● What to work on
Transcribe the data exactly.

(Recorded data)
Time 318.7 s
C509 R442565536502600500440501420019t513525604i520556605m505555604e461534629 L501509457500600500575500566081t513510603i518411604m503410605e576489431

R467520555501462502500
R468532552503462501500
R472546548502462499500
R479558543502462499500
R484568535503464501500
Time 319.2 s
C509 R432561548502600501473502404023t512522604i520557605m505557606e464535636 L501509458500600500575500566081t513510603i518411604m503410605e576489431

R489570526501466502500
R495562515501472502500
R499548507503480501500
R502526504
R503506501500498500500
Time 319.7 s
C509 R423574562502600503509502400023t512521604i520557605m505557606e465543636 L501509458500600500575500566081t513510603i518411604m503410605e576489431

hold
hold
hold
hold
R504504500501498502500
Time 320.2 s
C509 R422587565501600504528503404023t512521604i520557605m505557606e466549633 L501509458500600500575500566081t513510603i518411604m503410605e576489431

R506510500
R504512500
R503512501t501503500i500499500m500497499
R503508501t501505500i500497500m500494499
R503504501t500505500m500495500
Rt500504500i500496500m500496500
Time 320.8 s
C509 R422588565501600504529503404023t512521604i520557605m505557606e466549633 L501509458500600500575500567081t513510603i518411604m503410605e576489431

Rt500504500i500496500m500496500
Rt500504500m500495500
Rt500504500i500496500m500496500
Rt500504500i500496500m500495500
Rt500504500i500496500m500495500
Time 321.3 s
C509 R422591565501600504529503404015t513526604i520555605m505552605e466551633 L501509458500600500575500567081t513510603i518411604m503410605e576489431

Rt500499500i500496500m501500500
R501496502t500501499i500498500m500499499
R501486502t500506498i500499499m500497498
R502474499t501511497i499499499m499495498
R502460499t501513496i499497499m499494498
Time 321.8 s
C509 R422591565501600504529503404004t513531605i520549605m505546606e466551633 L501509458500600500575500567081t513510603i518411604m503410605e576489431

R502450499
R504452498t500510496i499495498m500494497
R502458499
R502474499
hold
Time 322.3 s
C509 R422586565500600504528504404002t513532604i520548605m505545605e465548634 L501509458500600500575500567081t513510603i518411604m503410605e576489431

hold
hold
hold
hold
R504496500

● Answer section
Time 318.7 s
C509 R442565536502600500440501420019t513525604i520556605m505555604e461534629 L501509457500600500575500566081t513510603i518411604m503410605e576489431

R467520555501462502500
R468532552503462501500
R472546548502462499500
R479558543502462499500
R484568535503464501500
Time 319.2 s
C509 R432561548502600501473502404023t512522604i520557605m505557606e464535636 L501509458500600500575500566081t513510603i518411604m503410605e576489431

R489570526501466502500
R495562515501472502500
R499548507503480501500
R502526504
R503506501500498500500
Time 319.7 s
C509 R423574562502600503509502400023t512521604i520557605m505557606e465543636 L501509458500600500575500566081t513510603i518411604m503410605e576489431

hold
hold
hold
hold
R504504500501498502500
Time 320.2 s
C509 R422587565501600504528503404023t512521604i520557605m505557606e466549633 L501509458500600500575500566081t513510603i518411604m503410605e576489431

R506510500
R504512500
R503512501t501503500i500499500m500497499
R503508501t501505500i500497500m500494499
R503504501t500505500m500495500
Rt500504500i500496500m500496500
Time 320.8 s
C509 R422588565501600504529503404023t512521604i520557605m505557606e466549633 L501509458500600500575500567081t513510603i518411604m503410605e576489431

Rt500504500i500496500m500496500
Rt500504500m500495500
Rt500504500i500496500m500496500
Rt500504500i500496500m500495500
Rt500504500i500496500m500495500
Time 321.3 s
C509 R422591565501600504529503404015t513526604i520555605m505552605e466551633 L501509458500600500575500567081t513510603i518411604m503410605e576489431

Rt500499500i500496500m501500500
R501496502t500501499i500498500m500499499
R501486502t500506498i500499499m500497498
R502474499t501511497i499499499m499495498
R502460499t501513496i499497499m499494498
Time 321.8 s
C509 R422591565501600504529503404004t513531605i520549605m505546606e466551633 L501509458500600500575500567081t513510603i518411604m503410605e576489431

R502450499
R504452498t500510496i499495498m500494497
R502458499
R502474499
hold
Time 322.3 s
C509 R422586565500600504528504404002t513532604i520548605m505545605e465548634 L501509458500600500575500567081t513510603i518411604m503410605e576489431

hold
hold
hold
hold
R504496500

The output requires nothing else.